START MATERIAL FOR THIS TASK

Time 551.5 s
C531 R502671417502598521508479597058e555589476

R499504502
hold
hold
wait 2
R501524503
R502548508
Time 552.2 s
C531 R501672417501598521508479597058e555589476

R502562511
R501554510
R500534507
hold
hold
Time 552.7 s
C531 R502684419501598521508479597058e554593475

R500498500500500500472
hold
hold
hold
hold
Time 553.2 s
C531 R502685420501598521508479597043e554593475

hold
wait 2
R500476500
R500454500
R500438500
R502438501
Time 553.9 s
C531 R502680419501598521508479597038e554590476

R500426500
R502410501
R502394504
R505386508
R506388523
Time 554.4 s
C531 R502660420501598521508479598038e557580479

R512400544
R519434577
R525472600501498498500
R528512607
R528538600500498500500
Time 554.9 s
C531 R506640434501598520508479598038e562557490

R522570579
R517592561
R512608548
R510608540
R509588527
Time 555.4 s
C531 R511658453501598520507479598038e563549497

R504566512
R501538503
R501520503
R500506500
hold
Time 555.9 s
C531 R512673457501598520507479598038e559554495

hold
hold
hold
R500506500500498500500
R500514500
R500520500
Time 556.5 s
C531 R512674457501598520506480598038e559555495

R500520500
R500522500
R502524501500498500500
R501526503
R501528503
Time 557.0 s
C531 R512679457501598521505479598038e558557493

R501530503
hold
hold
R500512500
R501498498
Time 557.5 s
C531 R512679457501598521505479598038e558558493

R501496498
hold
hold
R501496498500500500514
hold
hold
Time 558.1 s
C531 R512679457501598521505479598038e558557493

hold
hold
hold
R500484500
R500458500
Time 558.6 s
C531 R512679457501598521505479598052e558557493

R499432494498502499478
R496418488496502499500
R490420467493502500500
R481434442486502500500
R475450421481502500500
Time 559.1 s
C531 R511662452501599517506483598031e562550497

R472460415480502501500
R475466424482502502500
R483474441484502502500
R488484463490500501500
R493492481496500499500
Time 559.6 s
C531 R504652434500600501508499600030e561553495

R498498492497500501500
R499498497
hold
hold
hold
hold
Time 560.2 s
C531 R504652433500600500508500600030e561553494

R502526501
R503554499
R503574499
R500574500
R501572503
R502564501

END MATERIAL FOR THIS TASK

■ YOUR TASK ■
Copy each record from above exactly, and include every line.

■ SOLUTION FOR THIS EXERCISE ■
Time 551.5 s
C531 R502671417502598521508479597058e555589476

R499504502
hold
hold
wait 2
R501524503
R502548508
Time 552.2 s
C531 R501672417501598521508479597058e555589476

R502562511
R501554510
R500534507
hold
hold
Time 552.7 s
C531 R502684419501598521508479597058e554593475

R500498500500500500472
hold
hold
hold
hold
Time 553.2 s
C531 R502685420501598521508479597043e554593475

hold
wait 2
R500476500
R500454500
R500438500
R502438501
Time 553.9 s
C531 R502680419501598521508479597038e554590476

R500426500
R502410501
R502394504
R505386508
R506388523
Time 554.4 s
C531 R502660420501598521508479598038e557580479

R512400544
R519434577
R525472600501498498500
R528512607
R528538600500498500500
Time 554.9 s
C531 R506640434501598520508479598038e562557490

R522570579
R517592561
R512608548
R510608540
R509588527
Time 555.4 s
C531 R511658453501598520507479598038e563549497

R504566512
R501538503
R501520503
R500506500
hold
Time 555.9 s
C531 R512673457501598520507479598038e559554495

hold
hold
hold
R500506500500498500500
R500514500
R500520500
Time 556.5 s
C531 R512674457501598520506480598038e559555495

R500520500
R500522500
R502524501500498500500
R501526503
R501528503
Time 557.0 s
C531 R512679457501598521505479598038e558557493

R501530503
hold
hold
R500512500
R501498498
Time 557.5 s
C531 R512679457501598521505479598038e558558493

R501496498
hold
hold
R501496498500500500514
hold
hold
Time 558.1 s
C531 R512679457501598521505479598038e558557493

hold
hold
hold
R500484500
R500458500
Time 558.6 s
C531 R512679457501598521505479598052e558557493

R499432494498502499478
R496418488496502499500
R490420467493502500500
R481434442486502500500
R475450421481502500500
Time 559.1 s
C531 R511662452501599517506483598031e562550497

R472460415480502501500
R475466424482502502500
R483474441484502502500
R488484463490500501500
R493492481496500499500
Time 559.6 s
C531 R504652434500600501508499600030e561553495

R498498492497500501500
R499498497
hold
hold
hold
hold
Time 560.2 s
C531 R504652433500600500508500600030e561553494

R502526501
R503554499
R503574499
R500574500
R501572503
R502564501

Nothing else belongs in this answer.